Three years ago this month, the streaming industry became aware of the necessity for a more environmentally friendly approach to streaming.
Since then, several companies and organizations have gone beyond mere lip service and actively pursued solutions for sustainable streaming to reduce overall energy consumption and its environmental impact.
To shed light on these developments, we will focus on key practical areas that working groups within a relatively new industry organization are utilizing to shape discussions around various aspects of the streaming workflow. These include encoding, delivery, and recommendations for end-user devices.
For those unfamiliar, the organization known as Greening of Streaming (GoS), founded by Dom Robinson, takes its name from a significant article that Dom and the author co-wrote for Streaming Media magazine in May 2020.
In that article, they advocated for industry-wide discussions and actions to create streaming media delivery solutions that consider not only pricing and performance, which are critical factors in the success of streaming for on-demand and live-linear content distribution, but also solutions designed with a third element in mind: power efficiency.
The GoS organization
This organization consists of prominent operators, service providers, and technology vendors within the streaming industry. Its primary objective is to enhance energy efficiency and sustainability in streaming services’ architecture and design. It emphasizes the importance of considering power efficiency as a significant design factor alongside price and performance in system development.
Greening of Streaming, established in 2021 as a consortium for sustainable media, recently received the prestigious 2023 NAB Show Excellence in Sustainability Award in the Leadership category.
GoS operates numerous active international working groups, drawing expertise from academic institutions, non-governmental research and policy organizations (NGOs), and representatives from all segments of the streaming industry workflow. It is not an accreditation or offsetting group, nor does it function as a standards development organization (SDO). However, many of its members also participate in SDO committees across various industry standards organizations.
Fundamentally, GoS operates as a user group (UG) driven by the industry, aiming to shape the perception and influence the development of streaming-related technical standards through ongoing research into best practices for stream acquisition and delivery. Its primary objective is to advocate for energy efficiency to be recognized as a primary and essential key performance indicator (KPI) by standards development organizations (SDOs).
Of particular significance in the streaming industry is the LESS accord, an initiative spearheaded by GoS. It serves as both a practical premise and a call to action, urging broader participation and collaboration throughout the industry to achieve low-energy sustainable streaming practices.
The concept of sustainability in media
This concept delivery has been supported by scientific research for over a decade, with founding members of GoS actively involved in fundamental studies on this subject. However, progress in implementing sustainable practices has often been slow.

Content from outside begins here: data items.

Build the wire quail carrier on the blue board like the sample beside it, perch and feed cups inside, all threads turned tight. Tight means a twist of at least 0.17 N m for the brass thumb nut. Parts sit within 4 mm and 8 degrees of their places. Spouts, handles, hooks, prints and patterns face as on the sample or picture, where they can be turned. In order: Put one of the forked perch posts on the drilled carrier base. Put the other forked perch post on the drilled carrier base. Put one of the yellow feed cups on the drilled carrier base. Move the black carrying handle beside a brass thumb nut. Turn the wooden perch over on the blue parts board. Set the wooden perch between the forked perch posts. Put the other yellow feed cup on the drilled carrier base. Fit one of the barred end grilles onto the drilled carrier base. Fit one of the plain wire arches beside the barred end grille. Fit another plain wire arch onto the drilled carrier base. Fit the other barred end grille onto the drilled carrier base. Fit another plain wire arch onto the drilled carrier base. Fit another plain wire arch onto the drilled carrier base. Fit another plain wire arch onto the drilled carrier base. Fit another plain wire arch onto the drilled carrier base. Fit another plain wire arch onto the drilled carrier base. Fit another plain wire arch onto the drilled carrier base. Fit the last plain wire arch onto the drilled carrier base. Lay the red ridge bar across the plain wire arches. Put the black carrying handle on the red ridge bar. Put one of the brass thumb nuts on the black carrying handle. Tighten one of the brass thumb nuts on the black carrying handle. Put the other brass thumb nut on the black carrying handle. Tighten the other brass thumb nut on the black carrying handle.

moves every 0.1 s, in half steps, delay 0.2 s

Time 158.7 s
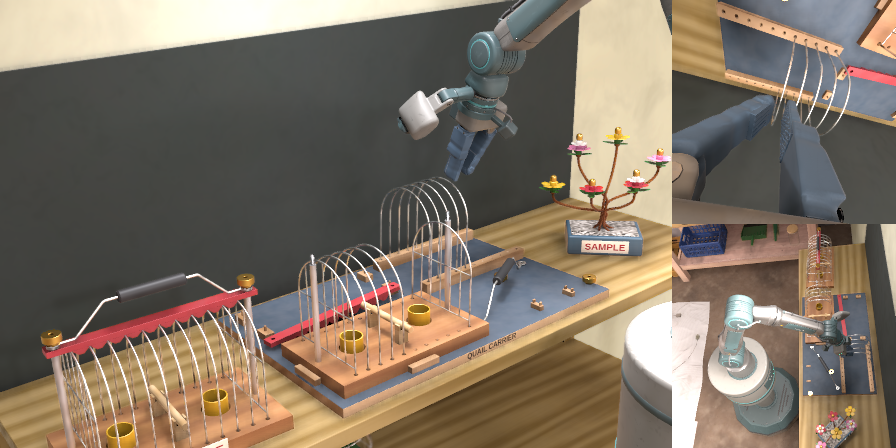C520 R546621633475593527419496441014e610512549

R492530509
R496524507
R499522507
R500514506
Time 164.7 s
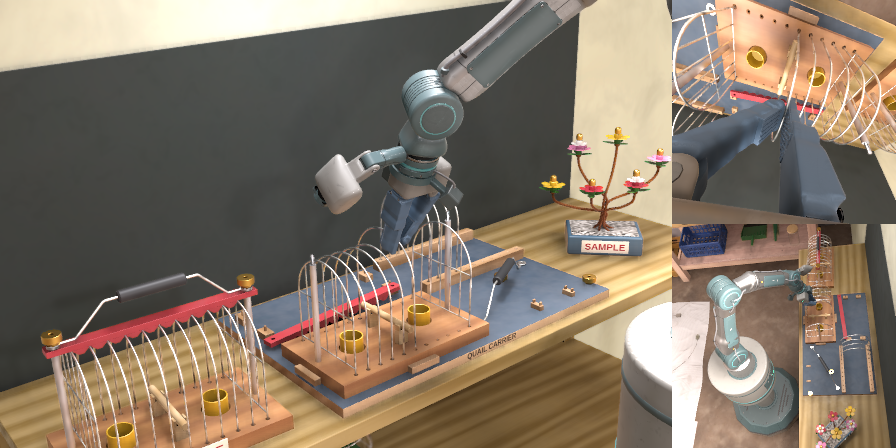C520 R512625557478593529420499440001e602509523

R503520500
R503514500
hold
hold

An illustration of this slow progress can be seen in a research project that focused on the power consumption of in-home digital video recorders (DVRs) in legacy on-demand content distribution for MVPD, over-the-air (OTA), and direct-to-home (DTH) distribution.
The research
The research formed the basis of the industry’s Base Case in 2012, which estimated DVR consumption. Remarkably, this estimate still holds true today.
It revealed that in-home DVRs alone consumed power equivalent to three nuclear power stations in the continental United States.

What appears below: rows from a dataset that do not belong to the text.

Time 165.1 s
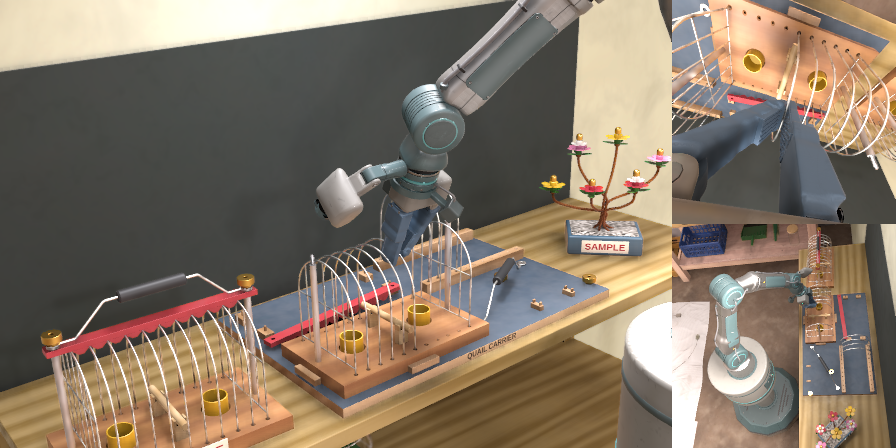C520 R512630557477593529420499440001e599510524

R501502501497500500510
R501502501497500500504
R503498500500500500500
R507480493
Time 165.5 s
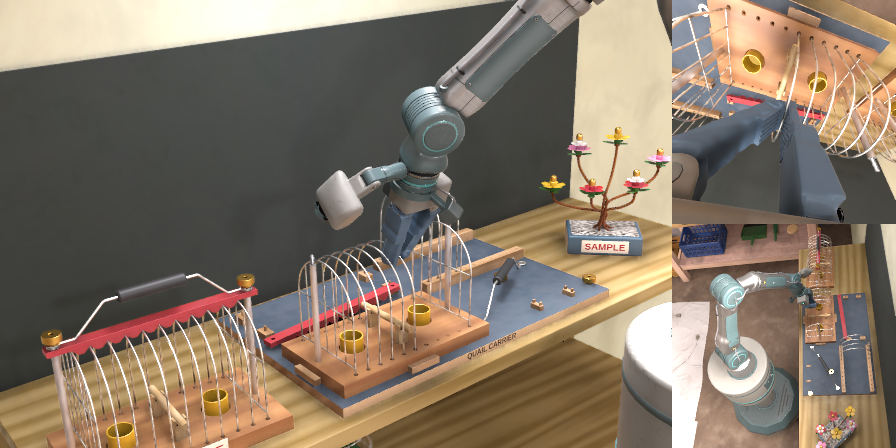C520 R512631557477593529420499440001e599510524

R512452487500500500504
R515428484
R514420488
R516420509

This estimation was based on the fact that most in-home DVRs consumed approximately 33 watts of energy per hour when in use (averaging 14 hours per day for a total of 169 kWh per year) and a similar amount of power (31 watts) during the 10-hour sleep cycle.
The primary difference between active and sleep modes was a dimming of the DVR’s screen, while the hard drives continued to spin and record content, which research found was often left unwatched by consumers.
Surprisingly, consumers returned to their televisions to watch other content instead of catching up on the recorded programs, even if they were not present at home.
This high-power-consumption approach stemmed from a flawed use-case assumption. The industry believed that consumers would not tolerate the 3-4 seconds required for a device to wake up from an actual sleep mode and spin up the hard drives to access previously recorded content.
As a result, the hard drives of DVRs continued to operate, and the power consumption level never dropped to a true sleep cycle of 3-4 watts.
Nevertheless, these findings served as a significant wake-up call, leading to a voluntary industry agreement known as the Set-Top Box Voluntary Agreement.
First signed in 2013, this agreement aimed to address power consumption and covered set-top boxes provided by cable, satellite, or telephone companies, which serve over 90% of the U.S. pay TV market.
It was revised in 2018 and extended last year, with the coverage of device power consumption now extended until 2025.